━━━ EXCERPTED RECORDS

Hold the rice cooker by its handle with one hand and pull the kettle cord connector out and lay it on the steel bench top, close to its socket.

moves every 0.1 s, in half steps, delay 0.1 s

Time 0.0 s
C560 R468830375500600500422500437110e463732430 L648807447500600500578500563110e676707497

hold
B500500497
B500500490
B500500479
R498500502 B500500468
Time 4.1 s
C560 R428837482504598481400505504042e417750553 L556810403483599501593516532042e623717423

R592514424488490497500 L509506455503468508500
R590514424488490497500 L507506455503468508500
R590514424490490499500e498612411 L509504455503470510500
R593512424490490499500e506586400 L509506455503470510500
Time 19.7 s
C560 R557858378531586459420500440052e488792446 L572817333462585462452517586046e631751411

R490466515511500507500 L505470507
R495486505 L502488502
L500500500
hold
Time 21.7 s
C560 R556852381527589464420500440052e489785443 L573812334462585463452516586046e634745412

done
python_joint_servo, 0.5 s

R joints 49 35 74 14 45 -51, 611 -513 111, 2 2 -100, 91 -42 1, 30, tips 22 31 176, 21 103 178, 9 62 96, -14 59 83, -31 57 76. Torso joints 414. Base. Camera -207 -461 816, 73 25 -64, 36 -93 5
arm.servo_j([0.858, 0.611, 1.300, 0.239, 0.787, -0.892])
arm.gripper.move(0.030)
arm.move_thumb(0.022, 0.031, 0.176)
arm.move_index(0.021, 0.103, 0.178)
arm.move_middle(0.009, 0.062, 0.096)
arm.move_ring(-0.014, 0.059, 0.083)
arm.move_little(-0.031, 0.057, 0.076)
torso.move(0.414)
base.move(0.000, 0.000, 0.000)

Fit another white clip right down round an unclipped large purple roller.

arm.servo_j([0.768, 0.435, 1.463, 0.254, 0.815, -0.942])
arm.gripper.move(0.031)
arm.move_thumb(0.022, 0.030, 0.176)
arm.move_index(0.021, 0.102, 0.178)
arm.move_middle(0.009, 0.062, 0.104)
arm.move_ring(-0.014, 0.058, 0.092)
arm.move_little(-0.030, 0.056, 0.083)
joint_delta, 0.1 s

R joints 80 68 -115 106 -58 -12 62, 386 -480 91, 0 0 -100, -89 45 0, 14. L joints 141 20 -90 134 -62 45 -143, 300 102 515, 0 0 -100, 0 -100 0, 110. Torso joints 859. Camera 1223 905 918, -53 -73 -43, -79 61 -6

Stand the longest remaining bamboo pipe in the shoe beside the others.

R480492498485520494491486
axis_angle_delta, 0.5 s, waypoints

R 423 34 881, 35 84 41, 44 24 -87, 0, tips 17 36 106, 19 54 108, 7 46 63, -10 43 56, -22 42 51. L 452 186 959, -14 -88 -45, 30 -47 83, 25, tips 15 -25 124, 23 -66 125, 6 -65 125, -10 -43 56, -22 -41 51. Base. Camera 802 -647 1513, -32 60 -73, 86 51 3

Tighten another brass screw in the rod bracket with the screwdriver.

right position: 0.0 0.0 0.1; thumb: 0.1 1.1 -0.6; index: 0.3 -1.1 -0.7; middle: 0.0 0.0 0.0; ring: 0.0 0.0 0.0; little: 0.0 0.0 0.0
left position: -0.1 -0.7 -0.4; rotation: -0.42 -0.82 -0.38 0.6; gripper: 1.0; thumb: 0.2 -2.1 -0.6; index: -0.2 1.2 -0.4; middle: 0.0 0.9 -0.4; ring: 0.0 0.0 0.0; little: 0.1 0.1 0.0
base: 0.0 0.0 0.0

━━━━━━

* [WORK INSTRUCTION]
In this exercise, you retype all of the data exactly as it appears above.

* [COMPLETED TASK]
Hold the rice cooker by its handle with one hand and pull the kettle cord connector out and lay it on the steel bench top, close to its socket.

moves every 0.1 s, in half steps, delay 0.1 s

Time 0.0 s
C560 R468830375500600500422500437110e463732430 L648807447500600500578500563110e676707497

hold
B500500497
B500500490
B500500479
R498500502 B500500468
Time 4.1 s
C560 R428837482504598481400505504042e417750553 L556810403483599501593516532042e623717423

R592514424488490497500 L509506455503468508500
R590514424488490497500 L507506455503468508500
R590514424490490499500e498612411 L509504455503470510500
R593512424490490499500e506586400 L509506455503470510500
Time 19.7 s
C560 R557858378531586459420500440052e488792446 L572817333462585462452517586046e631751411

R490466515511500507500 L505470507
R495486505 L502488502
L500500500
hold
Time 21.7 s
C560 R556852381527589464420500440052e489785443 L573812334462585463452516586046e634745412

done
python_joint_servo, 0.5 s

R joints 49 35 74 14 45 -51, 611 -513 111, 2 2 -100, 91 -42 1, 30, tips 22 31 176, 21 103 178, 9 62 96, -14 59 83, -31 57 76. Torso joints 414. Base. Camera -207 -461 816, 73 25 -64, 36 -93 5
arm.servo_j([0.858, 0.611, 1.300, 0.239, 0.787, -0.892])
arm.gripper.move(0.030)
arm.move_thumb(0.022, 0.031, 0.176)
arm.move_index(0.021, 0.103, 0.178)
arm.move_middle(0.009, 0.062, 0.096)
arm.move_ring(-0.014, 0.059, 0.083)
arm.move_little(-0.031, 0.057, 0.076)
torso.move(0.414)
base.move(0.000, 0.000, 0.000)

Fit another white clip right down round an unclipped large purple roller.

arm.servo_j([0.768, 0.435, 1.463, 0.254, 0.815, -0.942])
arm.gripper.move(0.031)
arm.move_thumb(0.022, 0.030, 0.176)
arm.move_index(0.021, 0.102, 0.178)
arm.move_middle(0.009, 0.062, 0.104)
arm.move_ring(-0.014, 0.058, 0.092)
arm.move_little(-0.030, 0.056, 0.083)
joint_delta, 0.1 s

R joints 80 68 -115 106 -58 -12 62, 386 -480 91, 0 0 -100, -89 45 0, 14. L joints 141 20 -90 134 -62 45 -143, 300 102 515, 0 0 -100, 0 -100 0, 110. Torso joints 859. Camera 1223 905 918, -53 -73 -43, -79 61 -6

Stand the longest remaining bamboo pipe in the shoe beside the others.

R480492498485520494491486
axis_angle_delta, 0.5 s, waypoints

R 423 34 881, 35 84 41, 44 24 -87, 0, tips 17 36 106, 19 54 108, 7 46 63, -10 43 56, -22 42 51. L 452 186 959, -14 -88 -45, 30 -47 83, 25, tips 15 -25 124, 23 -66 125, 6 -65 125, -10 -43 56, -22 -41 51. Base. Camera 802 -647 1513, -32 60 -73, 86 51 3

Tighten another brass screw in the rod bracket with the screwdriver.

right position: 0.0 0.0 0.1; thumb: 0.1 1.1 -0.6; index: 0.3 -1.1 -0.7; middle: 0.0 0.0 0.0; ring: 0.0 0.0 0.0; little: 0.0 0.0 0.0
left position: -0.1 -0.7 -0.4; rotation: -0.42 -0.82 -0.38 0.6; gripper: 1.0; thumb: 0.2 -2.1 -0.6; index: -0.2 1.2 -0.4; middle: 0.0 0.9 -0.4; ring: 0.0 0.0 0.0; little: 0.1 0.1 0.0
base: 0.0 0.0 0.0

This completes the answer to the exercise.